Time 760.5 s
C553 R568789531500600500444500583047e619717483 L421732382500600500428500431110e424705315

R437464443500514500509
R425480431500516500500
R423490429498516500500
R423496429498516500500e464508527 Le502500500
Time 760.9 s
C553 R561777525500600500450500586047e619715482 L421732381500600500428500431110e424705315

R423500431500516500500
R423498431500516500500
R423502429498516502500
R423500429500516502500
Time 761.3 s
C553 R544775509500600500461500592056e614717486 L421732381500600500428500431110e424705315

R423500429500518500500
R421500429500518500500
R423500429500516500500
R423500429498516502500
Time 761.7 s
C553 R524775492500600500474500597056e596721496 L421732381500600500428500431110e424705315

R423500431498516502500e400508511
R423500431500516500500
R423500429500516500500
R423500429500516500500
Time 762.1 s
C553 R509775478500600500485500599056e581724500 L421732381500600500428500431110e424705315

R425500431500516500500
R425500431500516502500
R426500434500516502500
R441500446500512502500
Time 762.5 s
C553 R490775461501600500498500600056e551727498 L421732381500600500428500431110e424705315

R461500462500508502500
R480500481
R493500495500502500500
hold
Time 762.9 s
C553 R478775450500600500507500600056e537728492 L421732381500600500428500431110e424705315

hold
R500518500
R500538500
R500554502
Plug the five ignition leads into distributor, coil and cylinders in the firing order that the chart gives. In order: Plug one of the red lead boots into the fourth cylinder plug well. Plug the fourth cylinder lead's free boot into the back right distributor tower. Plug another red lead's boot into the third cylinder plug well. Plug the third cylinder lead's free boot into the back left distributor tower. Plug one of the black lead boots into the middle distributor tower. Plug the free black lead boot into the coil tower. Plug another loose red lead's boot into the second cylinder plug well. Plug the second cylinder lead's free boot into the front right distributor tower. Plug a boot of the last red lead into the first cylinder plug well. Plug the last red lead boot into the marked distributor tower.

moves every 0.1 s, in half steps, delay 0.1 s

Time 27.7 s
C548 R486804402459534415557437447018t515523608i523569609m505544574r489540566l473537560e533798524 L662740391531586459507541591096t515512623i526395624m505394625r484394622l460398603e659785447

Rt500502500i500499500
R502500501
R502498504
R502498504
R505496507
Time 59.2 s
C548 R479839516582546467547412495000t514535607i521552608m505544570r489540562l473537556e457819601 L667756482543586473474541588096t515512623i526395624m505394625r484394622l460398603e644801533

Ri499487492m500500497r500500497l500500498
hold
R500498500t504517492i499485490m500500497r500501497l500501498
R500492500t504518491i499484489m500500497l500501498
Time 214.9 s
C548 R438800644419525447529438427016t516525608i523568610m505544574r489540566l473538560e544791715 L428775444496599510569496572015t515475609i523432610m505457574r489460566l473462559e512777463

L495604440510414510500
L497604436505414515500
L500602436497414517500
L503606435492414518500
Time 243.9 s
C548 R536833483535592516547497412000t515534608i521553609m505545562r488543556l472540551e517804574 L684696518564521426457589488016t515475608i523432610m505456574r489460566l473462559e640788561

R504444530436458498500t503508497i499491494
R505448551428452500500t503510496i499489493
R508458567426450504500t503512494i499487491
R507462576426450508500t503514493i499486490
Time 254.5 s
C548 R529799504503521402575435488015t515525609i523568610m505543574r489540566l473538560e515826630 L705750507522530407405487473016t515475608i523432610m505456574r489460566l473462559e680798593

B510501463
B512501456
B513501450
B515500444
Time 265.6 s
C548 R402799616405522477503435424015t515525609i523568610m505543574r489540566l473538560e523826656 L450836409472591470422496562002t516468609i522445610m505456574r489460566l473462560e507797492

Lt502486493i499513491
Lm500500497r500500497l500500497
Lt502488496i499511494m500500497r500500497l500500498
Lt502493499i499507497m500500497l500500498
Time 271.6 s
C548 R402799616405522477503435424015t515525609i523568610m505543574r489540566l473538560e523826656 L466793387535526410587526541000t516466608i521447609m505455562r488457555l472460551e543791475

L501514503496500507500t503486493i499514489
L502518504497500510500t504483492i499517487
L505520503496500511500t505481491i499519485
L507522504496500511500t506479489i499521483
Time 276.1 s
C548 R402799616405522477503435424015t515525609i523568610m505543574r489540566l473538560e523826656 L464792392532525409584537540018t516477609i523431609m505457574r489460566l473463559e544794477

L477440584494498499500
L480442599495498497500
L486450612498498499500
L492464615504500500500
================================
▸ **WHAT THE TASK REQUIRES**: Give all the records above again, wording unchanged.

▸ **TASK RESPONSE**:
Time 760.5 s
C553 R568789531500600500444500583047e619717483 L421732382500600500428500431110e424705315

R437464443500514500509
R425480431500516500500
R423490429498516500500
R423496429498516500500e464508527 Le502500500
Time 760.9 s
C553 R561777525500600500450500586047e619715482 L421732381500600500428500431110e424705315

R423500431500516500500
R423498431500516500500
R423502429498516502500
R423500429500516502500
Time 761.3 s
C553 R544775509500600500461500592056e614717486 L421732381500600500428500431110e424705315

R423500429500518500500
R421500429500518500500
R423500429500516500500
R423500429498516502500
Time 761.7 s
C553 R524775492500600500474500597056e596721496 L421732381500600500428500431110e424705315

R423500431498516502500e400508511
R423500431500516500500
R423500429500516500500
R423500429500516500500
Time 762.1 s
C553 R509775478500600500485500599056e581724500 L421732381500600500428500431110e424705315

R425500431500516500500
R425500431500516502500
R426500434500516502500
R441500446500512502500
Time 762.5 s
C553 R490775461501600500498500600056e551727498 L421732381500600500428500431110e424705315

R461500462500508502500
R480500481
R493500495500502500500
hold
Time 762.9 s
C553 R478775450500600500507500600056e537728492 L421732381500600500428500431110e424705315

hold
R500518500
R500538500
R500554502
Plug the five ignition leads into distributor, coil and cylinders in the firing order that the chart gives. In order: Plug one of the red lead boots into the fourth cylinder plug well. Plug the fourth cylinder lead's free boot into the back right distributor tower. Plug another red lead's boot into the third cylinder plug well. Plug the third cylinder lead's free boot into the back left distributor tower. Plug one of the black lead boots into the middle distributor tower. Plug the free black lead boot into the coil tower. Plug another loose red lead's boot into the second cylinder plug well. Plug the second cylinder lead's free boot into the front right distributor tower. Plug a boot of the last red lead into the first cylinder plug well. Plug the last red lead boot into the marked distributor tower.

moves every 0.1 s, in half steps, delay 0.1 s

Time 27.7 s
C548 R486804402459534415557437447018t515523608i523569609m505544574r489540566l473537560e533798524 L662740391531586459507541591096t515512623i526395624m505394625r484394622l460398603e659785447

Rt500502500i500499500
R502500501
R502498504
R502498504
R505496507
Time 59.2 s
C548 R479839516582546467547412495000t514535607i521552608m505544570r489540562l473537556e457819601 L667756482543586473474541588096t515512623i526395624m505394625r484394622l460398603e644801533

Ri499487492m500500497r500500497l500500498
hold
R500498500t504517492i499485490m500500497r500501497l500501498
R500492500t504518491i499484489m500500497l500501498
Time 214.9 s
C548 R438800644419525447529438427016t516525608i523568610m505544574r489540566l473538560e544791715 L428775444496599510569496572015t515475609i523432610m505457574r489460566l473462559e512777463

L495604440510414510500
L497604436505414515500
L500602436497414517500
L503606435492414518500
Time 243.9 s
C548 R536833483535592516547497412000t515534608i521553609m505545562r488543556l472540551e517804574 L684696518564521426457589488016t515475608i523432610m505456574r489460566l473462559e640788561

R504444530436458498500t503508497i499491494
R505448551428452500500t503510496i499489493
R508458567426450504500t503512494i499487491
R507462576426450508500t503514493i499486490
Time 254.5 s
C548 R529799504503521402575435488015t515525609i523568610m505543574r489540566l473538560e515826630 L705750507522530407405487473016t515475608i523432610m505456574r489460566l473462559e680798593

B510501463
B512501456
B513501450
B515500444
Time 265.6 s
C548 R402799616405522477503435424015t515525609i523568610m505543574r489540566l473538560e523826656 L450836409472591470422496562002t516468609i522445610m505456574r489460566l473462560e507797492

Lt502486493i499513491
Lm500500497r500500497l500500497
Lt502488496i499511494m500500497r500500497l500500498
Lt502493499i499507497m500500497l500500498
Time 271.6 s
C548 R402799616405522477503435424015t515525609i523568610m505543574r489540566l473538560e523826656 L466793387535526410587526541000t516466608i521447609m505455562r488457555l472460551e543791475

L501514503496500507500t503486493i499514489
L502518504497500510500t504483492i499517487
L505520503496500511500t505481491i499519485
L507522504496500511500t506479489i499521483
Time 276.1 s
C548 R402799616405522477503435424015t515525609i523568610m505543574r489540566l473538560e523826656 L464792392532525409584537540018t516477609i523431609m505457574r489460566l473463559e544794477

L477440584494498499500
L480442599495498497500
L486450612498498499500
L492464615504500500500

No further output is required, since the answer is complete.